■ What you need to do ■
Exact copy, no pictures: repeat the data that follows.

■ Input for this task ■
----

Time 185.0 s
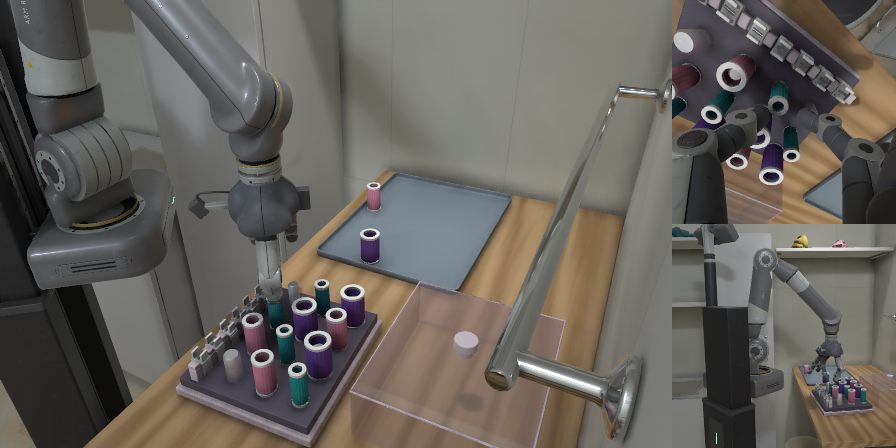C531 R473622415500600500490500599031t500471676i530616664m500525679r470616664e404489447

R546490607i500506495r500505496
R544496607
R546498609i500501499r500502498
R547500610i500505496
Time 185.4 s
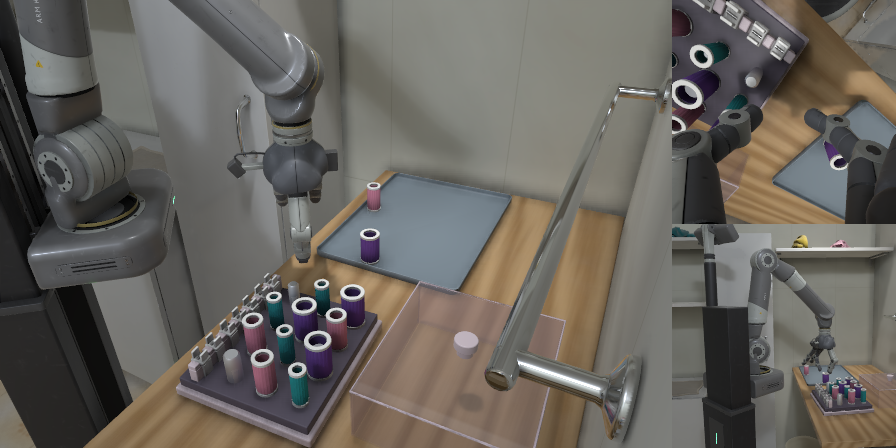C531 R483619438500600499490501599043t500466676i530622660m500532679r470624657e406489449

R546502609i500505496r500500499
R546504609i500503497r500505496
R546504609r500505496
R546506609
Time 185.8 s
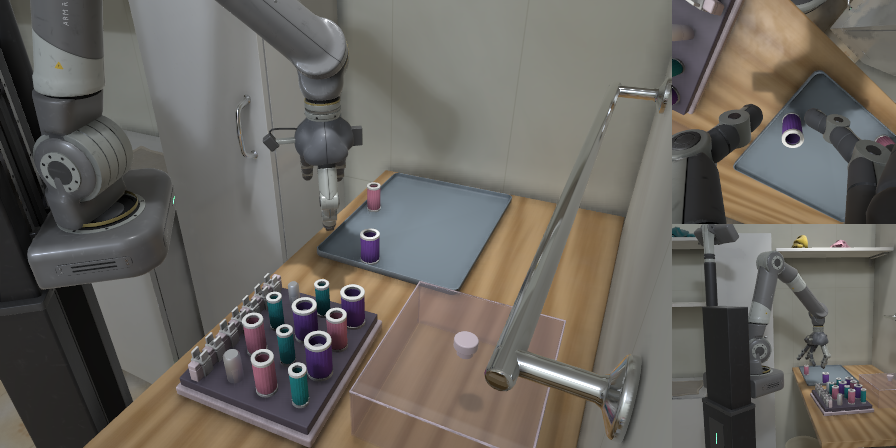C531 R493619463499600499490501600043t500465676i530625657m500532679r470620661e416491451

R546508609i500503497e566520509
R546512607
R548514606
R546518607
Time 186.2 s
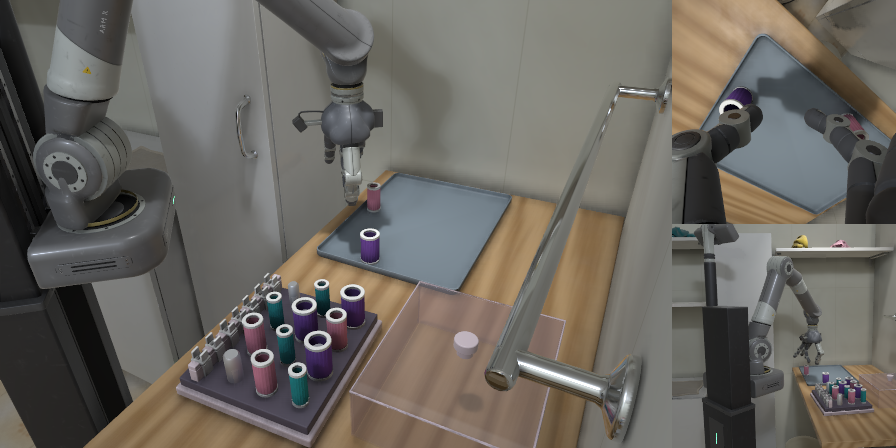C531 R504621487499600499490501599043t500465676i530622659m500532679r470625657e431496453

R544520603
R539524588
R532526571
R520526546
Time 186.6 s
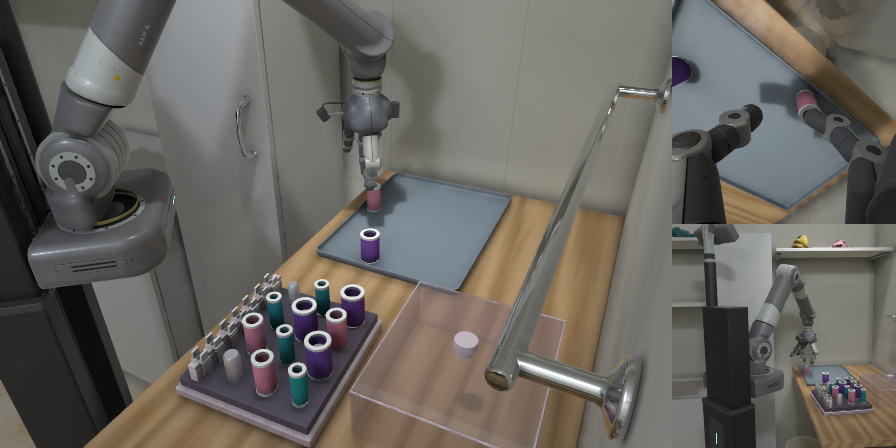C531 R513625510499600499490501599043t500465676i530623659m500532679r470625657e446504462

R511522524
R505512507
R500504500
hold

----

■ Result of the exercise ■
Time 185.0 s
C531 R473622415500600500490500599031t500471676i530616664m500525679r470616664e404489447

R546490607i500506495r500505496
R544496607
R546498609i500501499r500502498
R547500610i500505496
Time 185.4 s
C531 R483619438500600499490501599043t500466676i530622660m500532679r470624657e406489449

R546502609i500505496r500500499
R546504609i500503497r500505496
R546504609r500505496
R546506609
Time 185.8 s
C531 R493619463499600499490501600043t500465676i530625657m500532679r470620661e416491451

R546508609i500503497e566520509
R546512607
R548514606
R546518607
Time 186.2 s
C531 R504621487499600499490501599043t500465676i530622659m500532679r470625657e431496453

R544520603
R539524588
R532526571
R520526546
Time 186.6 s
C531 R513625510499600499490501599043t500465676i530623659m500532679r470625657e446504462

R511522524
R505512507
R500504500
hold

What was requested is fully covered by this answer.